I glanced back at Levi. He hadn't moved.
There was no tension in my chest. No warning. If anything, I felt grounded. Safer than I had been in days.
I didn't know why.
But part of me, deep and instinctive, trusted him.
I didn't know why. Trust wasn't something I handed out anymore.
I left him to work alone. I didn't want to disturb him even more than he already seemed to be.

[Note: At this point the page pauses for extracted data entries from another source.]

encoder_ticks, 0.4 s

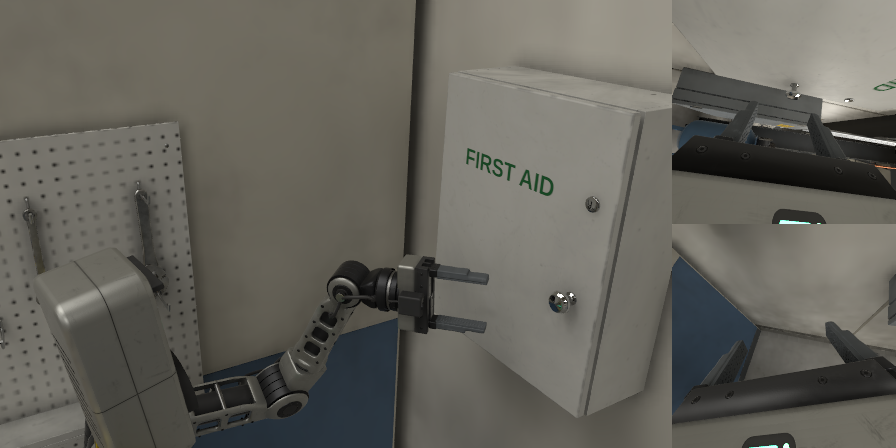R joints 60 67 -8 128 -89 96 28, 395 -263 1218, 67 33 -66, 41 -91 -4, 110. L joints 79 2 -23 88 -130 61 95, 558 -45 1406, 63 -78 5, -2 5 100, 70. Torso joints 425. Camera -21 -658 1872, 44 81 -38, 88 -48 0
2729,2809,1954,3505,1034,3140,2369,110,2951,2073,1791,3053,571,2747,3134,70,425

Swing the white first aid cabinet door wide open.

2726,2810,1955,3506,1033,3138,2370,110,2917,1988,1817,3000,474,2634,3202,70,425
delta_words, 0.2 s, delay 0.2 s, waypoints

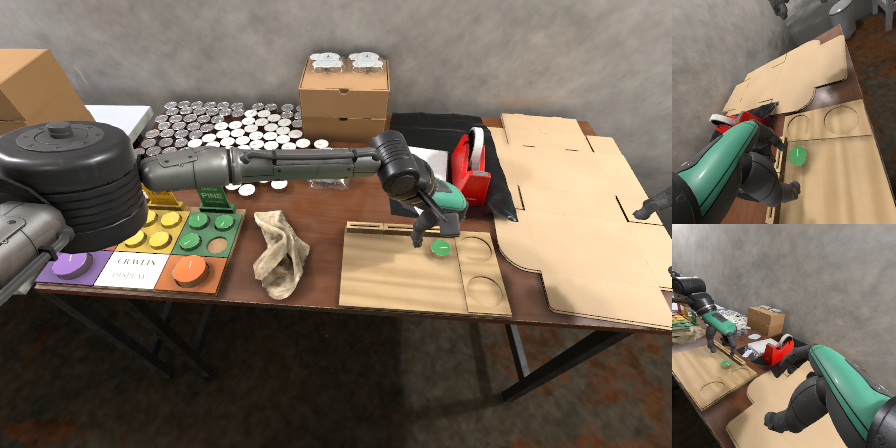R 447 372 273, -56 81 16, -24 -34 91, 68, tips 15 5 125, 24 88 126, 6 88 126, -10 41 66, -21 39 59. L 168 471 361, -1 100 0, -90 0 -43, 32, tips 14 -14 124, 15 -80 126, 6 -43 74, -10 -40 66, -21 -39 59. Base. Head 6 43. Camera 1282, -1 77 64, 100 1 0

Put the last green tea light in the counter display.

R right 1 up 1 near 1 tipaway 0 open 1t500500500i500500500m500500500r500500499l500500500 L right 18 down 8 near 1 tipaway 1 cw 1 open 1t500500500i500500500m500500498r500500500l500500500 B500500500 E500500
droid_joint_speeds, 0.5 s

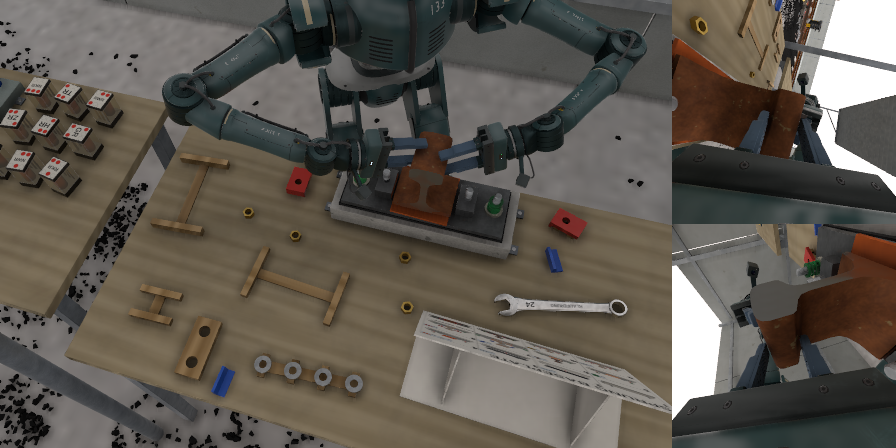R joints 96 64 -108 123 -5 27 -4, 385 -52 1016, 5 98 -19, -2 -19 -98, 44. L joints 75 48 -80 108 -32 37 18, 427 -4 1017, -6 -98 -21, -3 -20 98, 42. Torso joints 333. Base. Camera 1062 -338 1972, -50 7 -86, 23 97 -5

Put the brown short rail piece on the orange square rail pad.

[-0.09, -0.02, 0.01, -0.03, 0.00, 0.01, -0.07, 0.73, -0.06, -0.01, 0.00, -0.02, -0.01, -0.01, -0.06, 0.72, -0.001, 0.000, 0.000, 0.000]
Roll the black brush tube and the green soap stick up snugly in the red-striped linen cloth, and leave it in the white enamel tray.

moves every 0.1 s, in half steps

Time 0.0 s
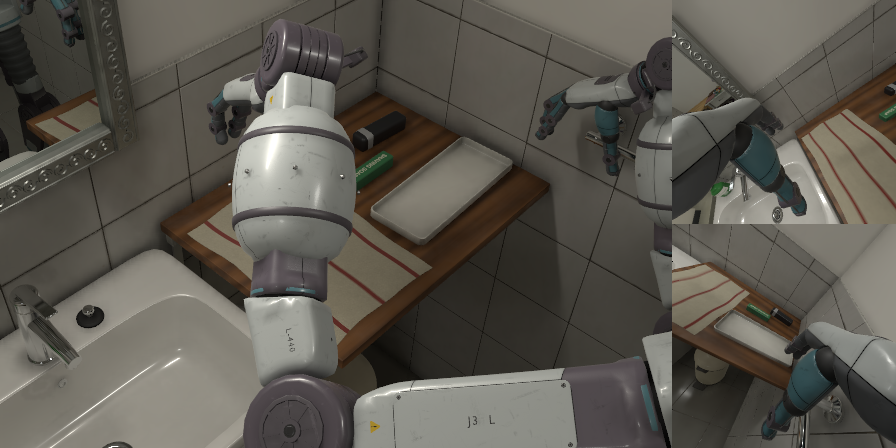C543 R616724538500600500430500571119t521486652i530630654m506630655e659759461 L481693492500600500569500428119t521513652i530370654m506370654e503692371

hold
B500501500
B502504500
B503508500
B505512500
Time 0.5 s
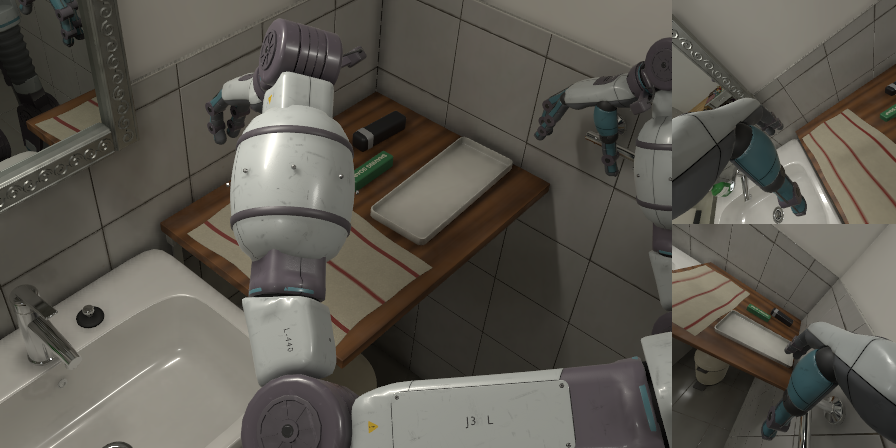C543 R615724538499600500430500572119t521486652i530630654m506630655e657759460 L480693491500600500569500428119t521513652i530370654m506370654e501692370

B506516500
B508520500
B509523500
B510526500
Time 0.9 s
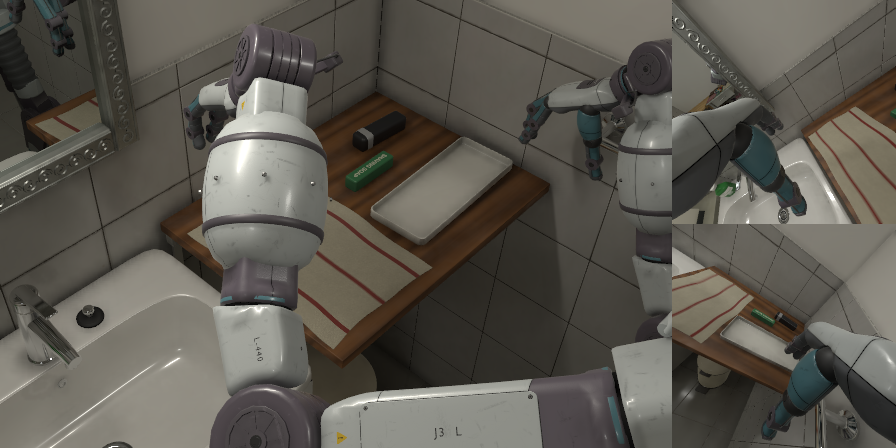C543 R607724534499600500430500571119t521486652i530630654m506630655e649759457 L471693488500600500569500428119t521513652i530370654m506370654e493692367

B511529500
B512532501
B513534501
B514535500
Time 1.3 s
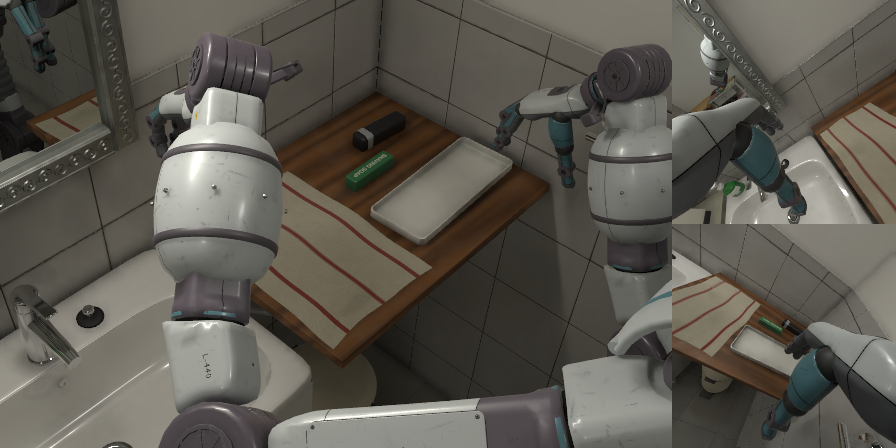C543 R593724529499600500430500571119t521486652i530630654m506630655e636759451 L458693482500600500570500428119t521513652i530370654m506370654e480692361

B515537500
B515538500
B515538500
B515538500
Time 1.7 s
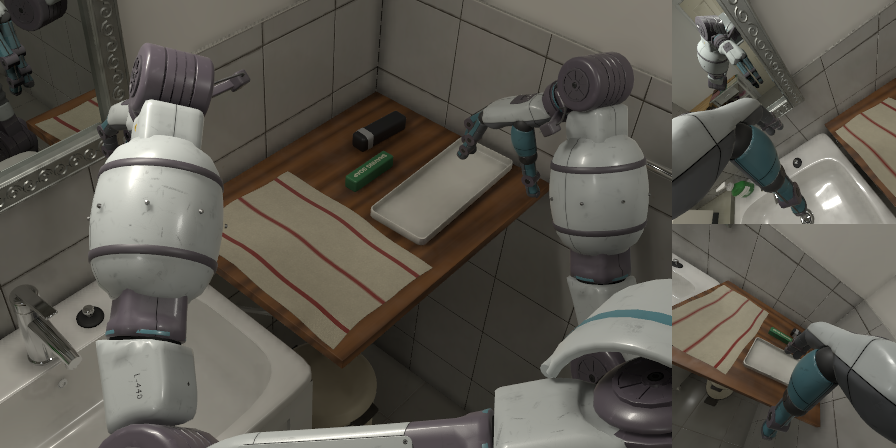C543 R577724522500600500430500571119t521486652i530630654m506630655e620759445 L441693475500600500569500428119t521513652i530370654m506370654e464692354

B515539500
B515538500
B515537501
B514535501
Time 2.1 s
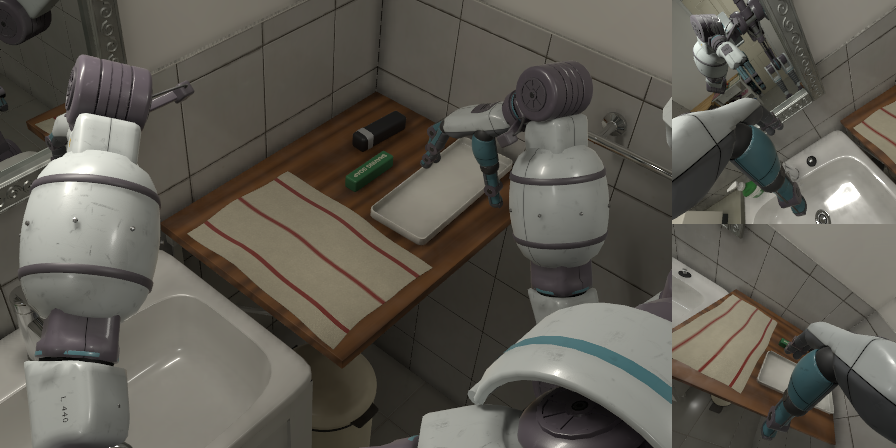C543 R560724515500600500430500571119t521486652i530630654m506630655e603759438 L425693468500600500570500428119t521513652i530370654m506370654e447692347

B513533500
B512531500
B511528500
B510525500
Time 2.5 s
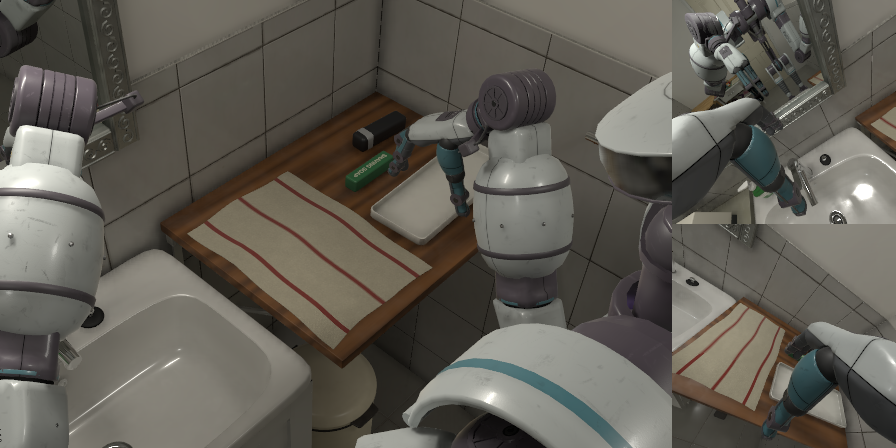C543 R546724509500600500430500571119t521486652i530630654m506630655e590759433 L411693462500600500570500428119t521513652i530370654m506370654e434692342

Just as I turned toward my office across from where I stood in the lab doorway, Cali came out of the elevator with a binder pressed to her chest and a coffee mug looped through her finger.
"Hey, you're actually out of the office today," she said.
I offered a small smile. "Briefly."
She slowed beside me, then sighed. "James wants to retake our compatibility test. Says if it's still low, then he's done."
I blinked. "Seriously?"
"Forty-three percent." Her voice dropped. "He thinks that means we're not aligned enough. He even said it could affect his life because his life revolves around becoming a part of the Atropa leadership, and most leaders have perfect matches. I've been thinking maybe I should end it first, but since he's got connections everywhere in Solence, I thought I should retake the test and be done with it."
My brow furrowed. "Do you want to?"
Cali hesitated. "I don't know. He's not awful. Just... entitled. I don't want to risk losing my job because I made the wrong person mad."
Her eyes searched mine like she wanted me to say something wise or brave, but I didn't have it in me today.
She gave a faint shrug. "Anyway. That's my drama. Good luck with the archives. And don't forget the Perfect Match festival this weekend."
Then she was gone, footsteps fading into the hum of the corridor.
I felt like I should have said more. I wish I could be as cheerful as she was. Honestly, I'm surprised she hasn't said anything about the way I've been this past year. Maybe I hid it better than I thought.
I returned to my office, spacious and quiet, lit faintly by the artificial skylights overhead...
The museum's basement levels always felt slightly cooler, like the air carried more ghosts than oxygen. A soft hum drifted in from the smaller adjacent lab, where diagnostic scanners idled in sleep mode. I sank into the chair behind my desk, eyes drifting over the shelves of categorized neural artifacts. Rows of emotion-laden capsules, encoded letters, and archived relics lined the walls, serving as silent witnesses to the past.
Why now?
Why was all of this happening now?
Hasley's journal. Her random letters. The memory that hadn't felt like mine. And Levi, his watchfulness today, didn't feel hostile. It felt… familiar. As if he were looking for something he had already suspected was there.
I wondered if this would be the time to tell him about the Journal.
I glanced toward the far wall, where a sealed case held the early emberlink prototype, a preserved fragment of history, inert but heavy with implication. I stared at it too long, the silence pressing in.
A strange stillness settled in my Chest—like the aftershock of an emotion I didn't remember having.
Not fear. Not comfort. Just… a shift.
Like the echo of a voice in a room you thought was empty.
It was gone just as quickly, but it left something behind. A hushed pull beneath the surface, like I'd almost remembered someone's name.
I blinked, and the room wavered. Just for a moment. Like the lights flickered—but they hadn't.
The next breath came slowly. Heavy.
I wasn't asleep. Not really. But something shifted—like my body staying seated while my mind stepped sideways.
The hum of the lab dimmed into silence.
I blinked, and the world slipped out from under me. The wall in front of me rippled, light bending as if something else waited just beyond it."Not again," I thought, still confused by the first time this happened.Whatever it was, it wasn't mine. But it kept calling me home.